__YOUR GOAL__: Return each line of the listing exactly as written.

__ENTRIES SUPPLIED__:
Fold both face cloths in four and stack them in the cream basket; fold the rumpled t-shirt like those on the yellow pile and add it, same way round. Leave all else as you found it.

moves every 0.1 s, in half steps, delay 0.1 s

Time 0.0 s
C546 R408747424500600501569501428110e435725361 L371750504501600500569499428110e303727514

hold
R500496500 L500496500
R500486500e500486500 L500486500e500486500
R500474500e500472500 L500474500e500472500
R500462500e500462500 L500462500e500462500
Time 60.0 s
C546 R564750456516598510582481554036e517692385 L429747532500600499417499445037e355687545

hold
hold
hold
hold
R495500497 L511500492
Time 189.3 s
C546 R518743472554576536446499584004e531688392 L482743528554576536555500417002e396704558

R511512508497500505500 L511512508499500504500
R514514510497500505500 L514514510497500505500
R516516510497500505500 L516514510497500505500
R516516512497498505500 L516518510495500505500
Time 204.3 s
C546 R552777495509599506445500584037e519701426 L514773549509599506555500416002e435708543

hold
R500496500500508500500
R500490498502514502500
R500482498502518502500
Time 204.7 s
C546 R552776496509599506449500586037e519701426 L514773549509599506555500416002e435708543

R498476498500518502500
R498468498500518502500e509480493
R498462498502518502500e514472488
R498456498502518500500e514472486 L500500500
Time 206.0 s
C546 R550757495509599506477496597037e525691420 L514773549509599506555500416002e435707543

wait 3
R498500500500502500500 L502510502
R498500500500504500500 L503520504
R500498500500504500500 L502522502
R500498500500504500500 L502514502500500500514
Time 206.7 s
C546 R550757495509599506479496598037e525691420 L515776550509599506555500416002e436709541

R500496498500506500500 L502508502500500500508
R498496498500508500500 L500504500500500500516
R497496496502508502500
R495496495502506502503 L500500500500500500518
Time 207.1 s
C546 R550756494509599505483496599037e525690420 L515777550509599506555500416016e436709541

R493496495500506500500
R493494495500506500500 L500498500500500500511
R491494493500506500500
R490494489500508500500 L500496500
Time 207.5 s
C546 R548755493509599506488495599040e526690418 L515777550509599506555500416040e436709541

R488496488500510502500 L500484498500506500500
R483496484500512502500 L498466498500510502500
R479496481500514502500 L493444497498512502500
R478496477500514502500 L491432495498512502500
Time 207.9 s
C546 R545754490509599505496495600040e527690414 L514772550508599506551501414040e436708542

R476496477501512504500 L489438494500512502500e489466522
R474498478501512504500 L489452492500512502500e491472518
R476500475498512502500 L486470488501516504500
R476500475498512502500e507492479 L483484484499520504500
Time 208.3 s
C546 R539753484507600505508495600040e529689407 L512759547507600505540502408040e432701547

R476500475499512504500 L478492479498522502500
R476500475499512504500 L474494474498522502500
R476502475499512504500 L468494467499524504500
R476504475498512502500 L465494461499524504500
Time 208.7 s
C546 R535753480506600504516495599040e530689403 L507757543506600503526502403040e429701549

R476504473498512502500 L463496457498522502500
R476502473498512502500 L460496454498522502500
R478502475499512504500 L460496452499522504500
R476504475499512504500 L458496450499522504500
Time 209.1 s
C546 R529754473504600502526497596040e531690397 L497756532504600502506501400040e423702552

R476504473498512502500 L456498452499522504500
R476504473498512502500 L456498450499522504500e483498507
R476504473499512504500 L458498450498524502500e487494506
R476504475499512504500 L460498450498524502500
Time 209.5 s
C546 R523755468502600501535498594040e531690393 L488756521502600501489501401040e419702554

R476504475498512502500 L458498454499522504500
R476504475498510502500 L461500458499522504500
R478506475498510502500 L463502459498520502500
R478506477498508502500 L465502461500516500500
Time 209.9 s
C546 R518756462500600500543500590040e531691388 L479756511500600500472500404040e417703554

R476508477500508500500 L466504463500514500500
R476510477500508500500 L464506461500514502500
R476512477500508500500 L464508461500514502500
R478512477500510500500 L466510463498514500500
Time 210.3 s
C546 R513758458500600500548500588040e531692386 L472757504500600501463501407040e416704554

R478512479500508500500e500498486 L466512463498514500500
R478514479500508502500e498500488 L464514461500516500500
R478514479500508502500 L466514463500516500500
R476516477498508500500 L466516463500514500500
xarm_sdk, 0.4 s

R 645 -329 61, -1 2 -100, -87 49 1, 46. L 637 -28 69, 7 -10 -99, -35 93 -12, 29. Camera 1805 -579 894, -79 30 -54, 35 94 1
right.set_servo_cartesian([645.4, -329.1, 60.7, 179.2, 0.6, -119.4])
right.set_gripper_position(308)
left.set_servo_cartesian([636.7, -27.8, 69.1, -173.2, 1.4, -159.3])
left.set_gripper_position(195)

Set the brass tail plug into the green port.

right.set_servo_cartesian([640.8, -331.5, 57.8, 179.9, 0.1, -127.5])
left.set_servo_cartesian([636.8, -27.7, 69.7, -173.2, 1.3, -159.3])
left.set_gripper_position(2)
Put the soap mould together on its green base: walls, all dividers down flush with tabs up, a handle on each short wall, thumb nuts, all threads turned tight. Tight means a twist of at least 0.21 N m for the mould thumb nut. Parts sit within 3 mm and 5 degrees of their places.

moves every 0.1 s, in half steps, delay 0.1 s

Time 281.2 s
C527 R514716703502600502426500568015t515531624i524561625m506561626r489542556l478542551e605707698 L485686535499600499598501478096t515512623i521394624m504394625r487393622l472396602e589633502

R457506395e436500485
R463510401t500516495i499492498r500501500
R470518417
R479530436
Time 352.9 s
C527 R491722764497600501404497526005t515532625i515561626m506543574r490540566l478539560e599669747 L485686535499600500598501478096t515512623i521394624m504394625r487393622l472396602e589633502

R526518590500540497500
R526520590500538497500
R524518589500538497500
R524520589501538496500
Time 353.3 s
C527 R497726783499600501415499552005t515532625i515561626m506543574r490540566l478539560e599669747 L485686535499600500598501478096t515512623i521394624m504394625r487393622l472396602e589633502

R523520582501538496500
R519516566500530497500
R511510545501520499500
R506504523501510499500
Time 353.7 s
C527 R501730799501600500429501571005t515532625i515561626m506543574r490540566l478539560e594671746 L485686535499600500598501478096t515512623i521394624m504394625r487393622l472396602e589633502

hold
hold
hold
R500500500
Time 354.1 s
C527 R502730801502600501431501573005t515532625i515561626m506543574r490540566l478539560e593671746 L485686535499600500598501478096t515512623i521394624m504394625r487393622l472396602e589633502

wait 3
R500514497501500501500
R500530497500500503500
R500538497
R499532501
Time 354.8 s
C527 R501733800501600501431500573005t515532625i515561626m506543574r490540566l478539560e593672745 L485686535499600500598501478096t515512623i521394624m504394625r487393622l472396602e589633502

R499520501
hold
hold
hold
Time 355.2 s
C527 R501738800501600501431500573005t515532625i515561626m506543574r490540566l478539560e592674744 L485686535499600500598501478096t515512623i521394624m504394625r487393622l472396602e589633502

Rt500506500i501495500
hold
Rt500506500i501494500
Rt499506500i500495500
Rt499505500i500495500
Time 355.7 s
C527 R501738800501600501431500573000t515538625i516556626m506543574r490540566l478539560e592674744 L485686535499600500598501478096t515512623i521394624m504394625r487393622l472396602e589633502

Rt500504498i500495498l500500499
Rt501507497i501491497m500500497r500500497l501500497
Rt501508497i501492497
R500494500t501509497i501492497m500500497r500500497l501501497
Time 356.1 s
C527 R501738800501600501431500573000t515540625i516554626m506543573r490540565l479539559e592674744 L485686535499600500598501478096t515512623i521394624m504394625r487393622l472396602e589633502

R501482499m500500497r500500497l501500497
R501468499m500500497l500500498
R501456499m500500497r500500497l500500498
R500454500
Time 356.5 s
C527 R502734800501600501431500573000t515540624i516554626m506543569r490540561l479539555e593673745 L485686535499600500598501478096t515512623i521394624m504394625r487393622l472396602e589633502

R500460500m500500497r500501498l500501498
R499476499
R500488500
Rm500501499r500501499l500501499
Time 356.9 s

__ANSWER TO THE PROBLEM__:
Fold both face cloths in four and stack them in the cream basket; fold the rumpled t-shirt like those on the yellow pile and add it, same way round. Leave all else as you found it.

moves every 0.1 s, in half steps, delay 0.1 s

Time 0.0 s
C546 R408747424500600501569501428110e435725361 L371750504501600500569499428110e303727514

hold
R500496500 L500496500
R500486500e500486500 L500486500e500486500
R500474500e500472500 L500474500e500472500
R500462500e500462500 L500462500e500462500
Time 60.0 s
C546 R564750456516598510582481554036e517692385 L429747532500600499417499445037e355687545

hold
hold
hold
hold
R495500497 L511500492
Time 189.3 s
C546 R518743472554576536446499584004e531688392 L482743528554576536555500417002e396704558

R511512508497500505500 L511512508499500504500
R514514510497500505500 L514514510497500505500
R516516510497500505500 L516514510497500505500
R516516512497498505500 L516518510495500505500
Time 204.3 s
C546 R552777495509599506445500584037e519701426 L514773549509599506555500416002e435708543

hold
R500496500500508500500
R500490498502514502500
R500482498502518502500
Time 204.7 s
C546 R552776496509599506449500586037e519701426 L514773549509599506555500416002e435708543

R498476498500518502500
R498468498500518502500e509480493
R498462498502518502500e514472488
R498456498502518500500e514472486 L500500500
Time 206.0 s
C546 R550757495509599506477496597037e525691420 L514773549509599506555500416002e435707543

wait 3
R498500500500502500500 L502510502
R498500500500504500500 L503520504
R500498500500504500500 L502522502
R500498500500504500500 L502514502500500500514
Time 206.7 s
C546 R550757495509599506479496598037e525691420 L515776550509599506555500416002e436709541

R500496498500506500500 L502508502500500500508
R498496498500508500500 L500504500500500500516
R497496496502508502500
R495496495502506502503 L500500500500500500518
Time 207.1 s
C546 R550756494509599505483496599037e525690420 L515777550509599506555500416016e436709541

R493496495500506500500
R493494495500506500500 L500498500500500500511
R491494493500506500500
R490494489500508500500 L500496500
Time 207.5 s
C546 R548755493509599506488495599040e526690418 L515777550509599506555500416040e436709541

R488496488500510502500 L500484498500506500500
R483496484500512502500 L498466498500510502500
R479496481500514502500 L493444497498512502500
R478496477500514502500 L491432495498512502500
Time 207.9 s
C546 R545754490509599505496495600040e527690414 L514772550508599506551501414040e436708542

R476496477501512504500 L489438494500512502500e489466522
R474498478501512504500 L489452492500512502500e491472518
R476500475498512502500 L486470488501516504500
R476500475498512502500e507492479 L483484484499520504500
Time 208.3 s
C546 R539753484507600505508495600040e529689407 L512759547507600505540502408040e432701547

R476500475499512504500 L478492479498522502500
R476500475499512504500 L474494474498522502500
R476502475499512504500 L468494467499524504500
R476504475498512502500 L465494461499524504500
Time 208.7 s
C546 R535753480506600504516495599040e530689403 L507757543506600503526502403040e429701549

R476504473498512502500 L463496457498522502500
R476502473498512502500 L460496454498522502500
R478502475499512504500 L460496452499522504500
R476504475499512504500 L458496450499522504500
Time 209.1 s
C546 R529754473504600502526497596040e531690397 L497756532504600502506501400040e423702552

R476504473498512502500 L456498452499522504500
R476504473498512502500 L456498450499522504500e483498507
R476504473499512504500 L458498450498524502500e487494506
R476504475499512504500 L460498450498524502500
Time 209.5 s
C546 R523755468502600501535498594040e531690393 L488756521502600501489501401040e419702554

R476504475498512502500 L458498454499522504500
R476504475498510502500 L461500458499522504500
R478506475498510502500 L463502459498520502500
R478506477498508502500 L465502461500516500500
Time 209.9 s
C546 R518756462500600500543500590040e531691388 L479756511500600500472500404040e417703554

R476508477500508500500 L466504463500514500500
R476510477500508500500 L464506461500514502500
R476512477500508500500 L464508461500514502500
R478512477500510500500 L466510463498514500500
Time 210.3 s
C546 R513758458500600500548500588040e531692386 L472757504500600501463501407040e416704554

R478512479500508500500e500498486 L466512463498514500500
R478514479500508502500e498500488 L464514461500516500500
R478514479500508502500 L466514463500516500500
R476516477498508500500 L466516463500514500500
xarm_sdk, 0.4 s

R 645 -329 61, -1 2 -100, -87 49 1, 46. L 637 -28 69, 7 -10 -99, -35 93 -12, 29. Camera 1805 -579 894, -79 30 -54, 35 94 1
right.set_servo_cartesian([645.4, -329.1, 60.7, 179.2, 0.6, -119.4])
right.set_gripper_position(308)
left.set_servo_cartesian([636.7, -27.8, 69.1, -173.2, 1.4, -159.3])
left.set_gripper_position(195)

Set the brass tail plug into the green port.

right.set_servo_cartesian([640.8, -331.5, 57.8, 179.9, 0.1, -127.5])
left.set_servo_cartesian([636.8, -27.7, 69.7, -173.2, 1.3, -159.3])
left.set_gripper_position(2)
Put the soap mould together on its green base: walls, all dividers down flush with tabs up, a handle on each short wall, thumb nuts, all threads turned tight. Tight means a twist of at least 0.21 N m for the mould thumb nut. Parts sit within 3 mm and 5 degrees of their places.

moves every 0.1 s, in half steps, delay 0.1 s

Time 281.2 s
C527 R514716703502600502426500568015t515531624i524561625m506561626r489542556l478542551e605707698 L485686535499600499598501478096t515512623i521394624m504394625r487393622l472396602e589633502

R457506395e436500485
R463510401t500516495i499492498r500501500
R470518417
R479530436
Time 352.9 s
C527 R491722764497600501404497526005t515532625i515561626m506543574r490540566l478539560e599669747 L485686535499600500598501478096t515512623i521394624m504394625r487393622l472396602e589633502

R526518590500540497500
R526520590500538497500
R524518589500538497500
R524520589501538496500
Time 353.3 s
C527 R497726783499600501415499552005t515532625i515561626m506543574r490540566l478539560e599669747 L485686535499600500598501478096t515512623i521394624m504394625r487393622l472396602e589633502

R523520582501538496500
R519516566500530497500
R511510545501520499500
R506504523501510499500
Time 353.7 s
C527 R501730799501600500429501571005t515532625i515561626m506543574r490540566l478539560e594671746 L485686535499600500598501478096t515512623i521394624m504394625r487393622l472396602e589633502

hold
hold
hold
R500500500
Time 354.1 s
C527 R502730801502600501431501573005t515532625i515561626m506543574r490540566l478539560e593671746 L485686535499600500598501478096t515512623i521394624m504394625r487393622l472396602e589633502

wait 3
R500514497501500501500
R500530497500500503500
R500538497
R499532501
Time 354.8 s
C527 R501733800501600501431500573005t515532625i515561626m506543574r490540566l478539560e593672745 L485686535499600500598501478096t515512623i521394624m504394625r487393622l472396602e589633502

R499520501
hold
hold
hold
Time 355.2 s
C527 R501738800501600501431500573005t515532625i515561626m506543574r490540566l478539560e592674744 L485686535499600500598501478096t515512623i521394624m504394625r487393622l472396602e589633502

Rt500506500i501495500
hold
Rt500506500i501494500
Rt499506500i500495500
Rt499505500i500495500
Time 355.7 s
C527 R501738800501600501431500573000t515538625i516556626m506543574r490540566l478539560e592674744 L485686535499600500598501478096t515512623i521394624m504394625r487393622l472396602e589633502

Rt500504498i500495498l500500499
Rt501507497i501491497m500500497r500500497l501500497
Rt501508497i501492497
R500494500t501509497i501492497m500500497r500500497l501501497
Time 356.1 s
C527 R501738800501600501431500573000t515540625i516554626m506543573r490540565l479539559e592674744 L485686535499600500598501478096t515512623i521394624m504394625r487393622l472396602e589633502

R501482499m500500497r500500497l501500497
R501468499m500500497l500500498
R501456499m500500497r500500497l500500498
R500454500
Time 356.5 s
C527 R502734800501600501431500573000t515540624i516554626m506543569r490540561l479539555e593673745 L485686535499600500598501478096t515512623i521394624m504394625r487393622l472396602e589633502

R500460500m500500497r500501498l500501498
R499476499
R500488500
Rm500501499r500501499l500501499
Time 356.9 s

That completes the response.